Act Your Age, Eve Brown (The Brown Sisters #3)(93)



But only if he let go of scales and doubts and all the little things that had made him shove her away. Only if he believed in himself, too.

He stood, swallowed, then picked up the note and the AirPod, shoving both in his pocket. Checking the clock, he strode out of his office and down the hall. He managed to restrain himself until he stepped out of Castell Cottage completely and into the cool night. Then he ran all the way to the Rose and Crown.

*

“Jesus, man, are you okay?”

Jacob stood in the doorway of the Rose and Crown, one hand on his thigh as he bent double, breathing hard. He hadn’t been for a run since fracturing his wrist, and according to his doctor’s advice, he probably shouldn’t have taken that one. But this was an urgent situation, so . . .

Catching his breath, he looked up at Mont, who was all wide-eyed astonishment and obvious alarm. He had a mop and bucket in his hands, and behind him, Katy, the barmaid, was drying glasses at the bar—or rather, she’d frozen in the act of drying glasses, and was also staring at Jacob.

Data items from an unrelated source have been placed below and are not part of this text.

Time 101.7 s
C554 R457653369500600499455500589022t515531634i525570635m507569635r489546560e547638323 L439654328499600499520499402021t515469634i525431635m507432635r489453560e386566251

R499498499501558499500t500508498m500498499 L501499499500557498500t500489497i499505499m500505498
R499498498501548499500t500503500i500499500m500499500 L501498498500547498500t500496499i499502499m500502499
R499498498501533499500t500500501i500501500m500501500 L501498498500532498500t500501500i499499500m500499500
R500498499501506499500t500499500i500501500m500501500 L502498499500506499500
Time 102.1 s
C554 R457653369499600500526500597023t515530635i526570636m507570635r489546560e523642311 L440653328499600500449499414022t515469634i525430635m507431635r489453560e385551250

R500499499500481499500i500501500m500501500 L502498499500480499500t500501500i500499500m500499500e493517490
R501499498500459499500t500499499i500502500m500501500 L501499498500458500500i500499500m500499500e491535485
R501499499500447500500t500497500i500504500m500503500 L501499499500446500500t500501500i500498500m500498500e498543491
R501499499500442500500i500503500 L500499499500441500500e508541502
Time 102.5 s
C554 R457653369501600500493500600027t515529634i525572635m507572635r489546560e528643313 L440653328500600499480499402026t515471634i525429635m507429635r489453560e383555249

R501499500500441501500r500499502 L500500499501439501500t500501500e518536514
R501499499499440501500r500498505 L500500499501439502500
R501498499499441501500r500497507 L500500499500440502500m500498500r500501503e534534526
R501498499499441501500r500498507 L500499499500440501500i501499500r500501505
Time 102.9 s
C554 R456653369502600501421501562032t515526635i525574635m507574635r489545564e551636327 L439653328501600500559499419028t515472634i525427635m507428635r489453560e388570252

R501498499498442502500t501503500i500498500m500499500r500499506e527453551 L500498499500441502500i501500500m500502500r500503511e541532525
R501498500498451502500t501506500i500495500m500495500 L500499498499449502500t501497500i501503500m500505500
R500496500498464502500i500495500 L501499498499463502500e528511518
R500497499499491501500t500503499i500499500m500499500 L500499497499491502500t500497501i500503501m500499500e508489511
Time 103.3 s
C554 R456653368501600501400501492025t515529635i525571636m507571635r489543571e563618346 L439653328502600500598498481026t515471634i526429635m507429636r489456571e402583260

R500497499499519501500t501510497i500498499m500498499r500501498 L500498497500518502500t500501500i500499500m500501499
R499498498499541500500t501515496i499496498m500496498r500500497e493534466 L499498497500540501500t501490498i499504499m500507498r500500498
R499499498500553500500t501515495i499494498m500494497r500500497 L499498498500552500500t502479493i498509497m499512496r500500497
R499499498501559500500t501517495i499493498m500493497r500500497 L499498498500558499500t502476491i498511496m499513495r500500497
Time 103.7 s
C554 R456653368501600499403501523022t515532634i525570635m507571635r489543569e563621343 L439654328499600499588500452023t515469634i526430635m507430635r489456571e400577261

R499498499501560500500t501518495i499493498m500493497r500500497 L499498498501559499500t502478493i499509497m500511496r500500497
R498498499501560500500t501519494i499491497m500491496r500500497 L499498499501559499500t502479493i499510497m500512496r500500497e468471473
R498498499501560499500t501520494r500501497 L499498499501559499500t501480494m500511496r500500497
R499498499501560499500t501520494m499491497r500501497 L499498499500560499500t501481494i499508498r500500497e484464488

He briefly considered dragging Mont off somewhere private for this little chat, then decided there was no time. If he didn’t get answers soon, he might die. Of uncertainty. Or love. Or regret. At least one of those had to be deadly, and possibly all three.

So he straightened up and just blurted it out. “I love Eve and I didn’t tell her. Do you think I should’ve told her?”

Mont blinked rapidly. At the bar, Katy made a strangled noise before putting down a glass and grabbing her phone in what she probably thought was a very subtle move. Fucking teenagers.

“I—I don’t know, mate,” Mont said finally. “Maybe. Probably. Are we going to talk, now, about why she left?” Because Mont had been bugging him since yesterday about it. So had Aunt Lucy. So, for God’s sake, had Liam, the man who never called or texted, managing to get on Jacob’s arse all the way from the United bloody States.

“She left because I told her to go,” Jacob said. “She’d been planning to—eventually—so I told her to go. Because I thought she’d always leave anyway. I just, I really fucking believed it, Mont, and it seemed so reasonable at the time, I swear it did, but now I’m starting to wonder if it wasn’t, and I don’t know which half of my brain is the smart half and which half is all emotional and shit.”

Mont sighed and ran a hand over his stubbled jaw. “Jacob. Mate. Maybe the smart half is all emotional and shit.”

Jacob collapsed at the nearest table. “Yes, I’ve been afraid of that.” And afraid of facing just how badly he’d fucked up, hurting Eve with all his insecurities. Shit. Shit.

He had to fix it. He had to. Even if she wanted nothing to do with him after the crap he’d pulled, she had to know exactly how vital, how powerful, how perfect she was. He had to make her know, even if she despised him. Even if he’d ruined the fledgling magic between them.

“I don’t think you need me to tell you all this, Jake,” Mont said. “I think you just want me to confirm you’re not completely deluded before you run off and do something wild.”

Yes. Yes, that was true.

“So ask,” Mont continued. “Just ask me.”

His voice hoarse, Jacob managed the hardest question of all. “Do you think Eve could love me? If I told her I was sorry, and I—I trusted her, and she—gave me a chance?”

“Yeah, genius. I do. Aside from anything else, you’re pretty fucking lovable.”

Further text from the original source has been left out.